Правдоподобным ли является провоцирование агентами Батца установления максимума, или эгалитарных требований? Правительство, может быть, из-за отрицательного отношения к таким мерам, не сомневалось, что они выдвигались скрытыми роялистами. Барер 24 февраля (3 вантоза) 1794 года, выступая в Конвенте от имени Комитета общественного спасения, говорил о максимуме как о «ловушке», подстроенной врагами Республики, орудии Лондона, «чье контрреволюционное происхождение забыто».

Правые историки пытались представить бессознательными или даже сознательными орудиями Баша целый ряд левых якобинцев, осужденных по процессу эбертистов (к этому нам еще придется вернуться). Орудиями Батца они считают даже представителя утопического коммунизма Луи-Пьера Дюфурни де Вилье, который служил уполномоченным по производству пороха (он подвергался нападкам за свою будто бы причастность к «делу Ост-Индской компании»), и одного из идеологов «бешеных», народного агитатора Жана Варле.
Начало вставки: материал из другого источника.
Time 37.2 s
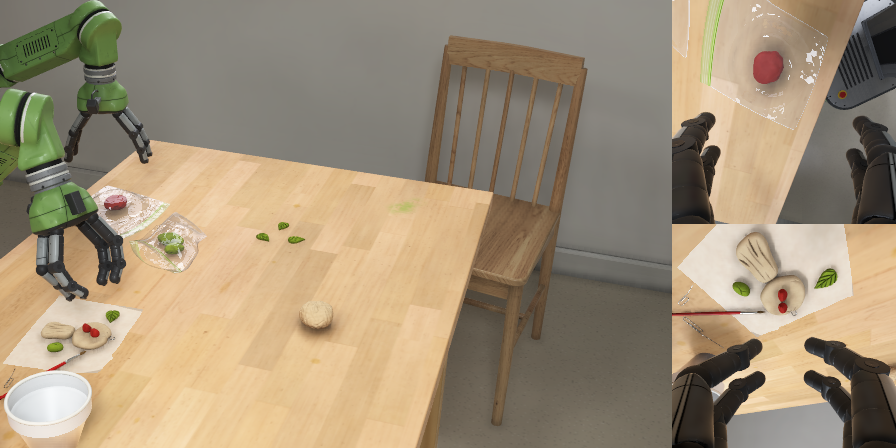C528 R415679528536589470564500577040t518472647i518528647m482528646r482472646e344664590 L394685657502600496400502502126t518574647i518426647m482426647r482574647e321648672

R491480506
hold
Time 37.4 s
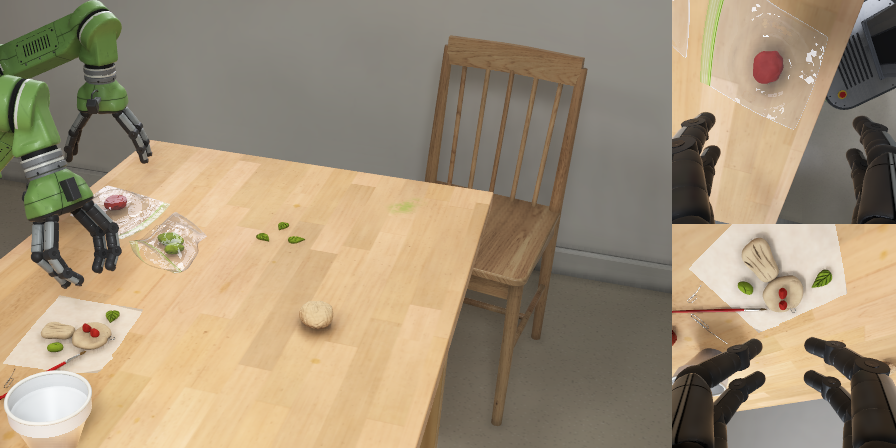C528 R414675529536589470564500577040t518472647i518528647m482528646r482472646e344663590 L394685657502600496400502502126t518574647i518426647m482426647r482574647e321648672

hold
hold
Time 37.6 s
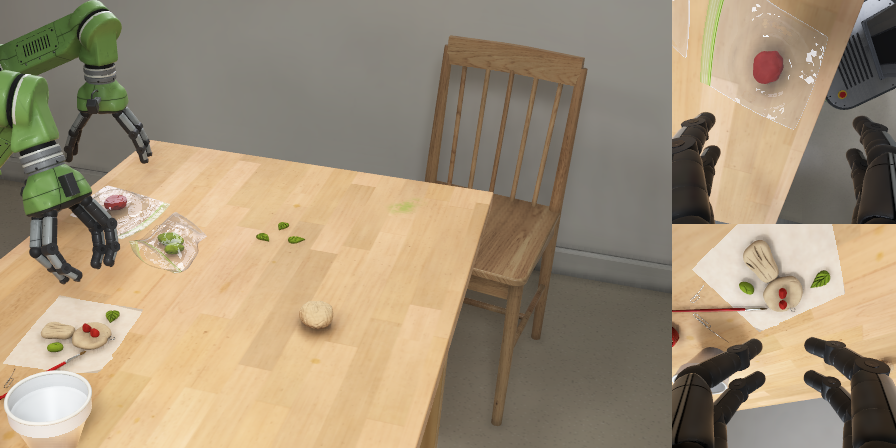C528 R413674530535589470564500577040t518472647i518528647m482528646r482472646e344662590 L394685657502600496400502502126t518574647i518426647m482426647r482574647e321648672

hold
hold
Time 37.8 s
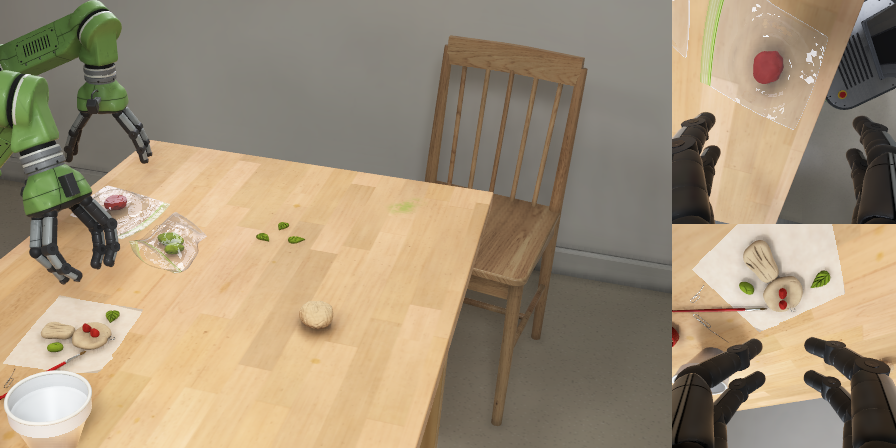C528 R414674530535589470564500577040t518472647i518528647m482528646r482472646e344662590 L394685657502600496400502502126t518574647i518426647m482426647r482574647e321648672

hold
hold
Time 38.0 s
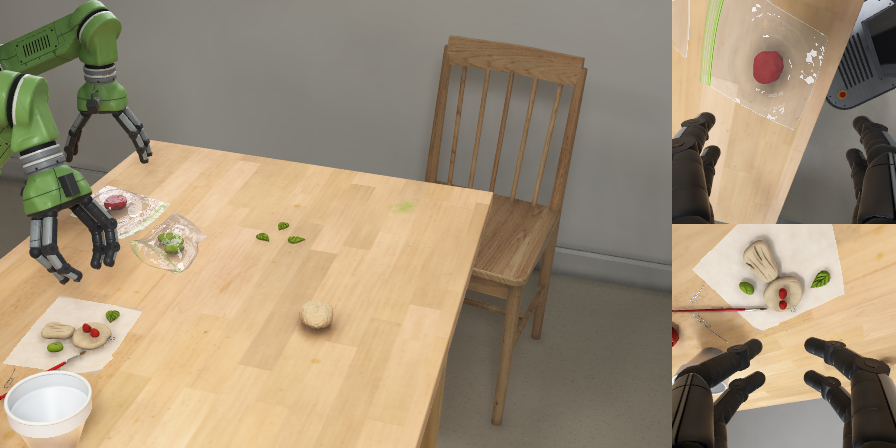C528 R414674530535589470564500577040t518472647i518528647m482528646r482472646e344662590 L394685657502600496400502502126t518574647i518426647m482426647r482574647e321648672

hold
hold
Оба активно участвовали в свержении власти жирондистов, что, возможно, входило в планы Батца. Надо напомнить также, что якобинцы, осуждая «бешеных», обвиняли их в пособничестве роялистам. В бумагах Робеспьера, найденных после его гибели, Варле назван «слугой аристократии». Со своей стороны, Варле в одном из памфлетов писал, что «правительство и революция несовместимы», а позднее (уже в мае 1795 года) добавлял, что «питал омерзение и отвращение к террористическим декретам, обрушившимся с жестокой суровостью на всех французов». Не на этих ли настроениях сыграл Бати?

Первоначально, весной 1793 года, Батц обратил главное внимание на полицию Коммуны, используя, в частности, и ее ревнивое отношение к государственной полиции. Барон установил контакты с четырьмя (возможно, даже с пятью) полицейскими инспекторами. Среди них трое были приятелями ранее завербованного Мишониса. Один из этих полицейских, Фруадюр, стал следователем, к которому доставляли подозрительных лиц для принятия решения: задержать их или отпустить на волю. Двое других — Марино и бакалейщик Данже — как члены Коммуны занимались рассмотрением стычек на улицах. Вместе с Мишонисом они были судьями трибунала тюрьмы Дя-Форс во время сентябрьских событий 1792 года. Марино руководил также полицейскими шпионами. Четвертым был тайно сочувствовавший роялистам Суль. Инспектор наблюдал за секциями и народными сборищами, а впоследствии, как и Фруадюр, стал также следователем. Пятым агентом Батца, вероятно, был полицейский Мишель. Все они, за возможным исключением Суля, были в прямом смысле наемниками Батца, усердно отрабатывавшими получаемые ими деньги.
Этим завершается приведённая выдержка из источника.